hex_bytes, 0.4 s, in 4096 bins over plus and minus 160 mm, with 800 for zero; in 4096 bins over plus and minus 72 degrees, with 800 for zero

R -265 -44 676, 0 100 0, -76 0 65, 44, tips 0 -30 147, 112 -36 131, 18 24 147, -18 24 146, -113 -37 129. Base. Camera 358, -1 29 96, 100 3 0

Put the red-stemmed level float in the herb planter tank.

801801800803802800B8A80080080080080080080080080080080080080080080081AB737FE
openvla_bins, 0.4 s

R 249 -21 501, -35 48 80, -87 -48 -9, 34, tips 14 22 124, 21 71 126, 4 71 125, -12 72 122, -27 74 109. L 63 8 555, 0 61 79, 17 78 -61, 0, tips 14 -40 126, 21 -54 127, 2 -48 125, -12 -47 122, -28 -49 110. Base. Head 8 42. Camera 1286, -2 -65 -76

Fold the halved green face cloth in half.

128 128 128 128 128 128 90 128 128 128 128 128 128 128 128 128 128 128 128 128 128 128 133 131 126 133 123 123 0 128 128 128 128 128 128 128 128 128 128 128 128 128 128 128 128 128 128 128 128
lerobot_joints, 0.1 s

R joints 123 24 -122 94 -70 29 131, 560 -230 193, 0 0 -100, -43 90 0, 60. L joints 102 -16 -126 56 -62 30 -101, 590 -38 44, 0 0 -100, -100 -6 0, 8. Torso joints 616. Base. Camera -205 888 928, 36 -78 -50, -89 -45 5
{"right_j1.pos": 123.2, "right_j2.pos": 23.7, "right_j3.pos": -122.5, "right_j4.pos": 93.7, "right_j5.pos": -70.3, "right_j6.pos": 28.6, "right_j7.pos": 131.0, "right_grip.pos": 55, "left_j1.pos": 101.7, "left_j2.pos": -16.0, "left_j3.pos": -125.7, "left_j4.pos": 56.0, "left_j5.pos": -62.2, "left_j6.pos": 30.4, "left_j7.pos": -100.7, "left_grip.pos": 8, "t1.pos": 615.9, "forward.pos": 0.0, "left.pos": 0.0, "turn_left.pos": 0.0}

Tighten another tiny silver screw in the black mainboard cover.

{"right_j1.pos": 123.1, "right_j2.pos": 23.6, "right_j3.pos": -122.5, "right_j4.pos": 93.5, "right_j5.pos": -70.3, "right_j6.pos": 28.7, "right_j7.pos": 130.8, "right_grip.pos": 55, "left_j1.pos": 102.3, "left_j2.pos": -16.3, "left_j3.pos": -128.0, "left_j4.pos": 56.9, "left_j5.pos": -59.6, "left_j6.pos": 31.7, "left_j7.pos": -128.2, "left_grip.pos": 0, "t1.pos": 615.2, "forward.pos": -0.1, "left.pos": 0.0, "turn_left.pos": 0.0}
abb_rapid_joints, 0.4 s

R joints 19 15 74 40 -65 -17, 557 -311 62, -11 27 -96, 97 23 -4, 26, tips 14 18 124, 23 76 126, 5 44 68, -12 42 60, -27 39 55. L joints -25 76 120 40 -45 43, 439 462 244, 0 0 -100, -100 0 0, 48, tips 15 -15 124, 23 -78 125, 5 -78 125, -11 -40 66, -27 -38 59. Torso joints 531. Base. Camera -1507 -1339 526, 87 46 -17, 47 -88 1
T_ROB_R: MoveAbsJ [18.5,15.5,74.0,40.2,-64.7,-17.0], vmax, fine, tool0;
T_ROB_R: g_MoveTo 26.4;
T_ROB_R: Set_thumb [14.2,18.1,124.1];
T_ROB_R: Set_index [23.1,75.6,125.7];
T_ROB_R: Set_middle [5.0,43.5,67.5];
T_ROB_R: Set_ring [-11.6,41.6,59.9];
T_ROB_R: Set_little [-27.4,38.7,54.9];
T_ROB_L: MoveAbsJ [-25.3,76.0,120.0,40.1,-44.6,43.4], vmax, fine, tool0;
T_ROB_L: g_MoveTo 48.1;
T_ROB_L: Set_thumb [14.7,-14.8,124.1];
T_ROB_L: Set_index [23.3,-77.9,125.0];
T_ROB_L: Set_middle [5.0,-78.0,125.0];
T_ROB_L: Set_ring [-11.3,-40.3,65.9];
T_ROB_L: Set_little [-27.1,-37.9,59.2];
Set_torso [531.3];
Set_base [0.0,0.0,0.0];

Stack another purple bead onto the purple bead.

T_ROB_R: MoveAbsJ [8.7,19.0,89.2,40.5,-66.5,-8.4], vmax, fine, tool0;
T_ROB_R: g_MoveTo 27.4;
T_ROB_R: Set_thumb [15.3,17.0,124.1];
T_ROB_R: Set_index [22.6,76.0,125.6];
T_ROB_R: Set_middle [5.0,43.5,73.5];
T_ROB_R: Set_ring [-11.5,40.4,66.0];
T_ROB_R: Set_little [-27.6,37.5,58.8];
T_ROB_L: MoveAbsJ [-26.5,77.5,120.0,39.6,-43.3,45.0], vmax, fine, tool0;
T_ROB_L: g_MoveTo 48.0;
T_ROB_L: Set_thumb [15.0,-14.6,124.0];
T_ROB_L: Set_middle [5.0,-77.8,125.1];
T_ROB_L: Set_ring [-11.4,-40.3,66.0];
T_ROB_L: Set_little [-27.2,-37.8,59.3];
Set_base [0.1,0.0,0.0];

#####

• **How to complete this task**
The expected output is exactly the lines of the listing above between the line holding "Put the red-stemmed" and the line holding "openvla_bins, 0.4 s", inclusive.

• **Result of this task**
Put the red-stemmed level float in the herb planter tank.

801801800803802800B8A80080080080080080080080080080080080080080080081AB737FE
openvla_bins, 0.4 s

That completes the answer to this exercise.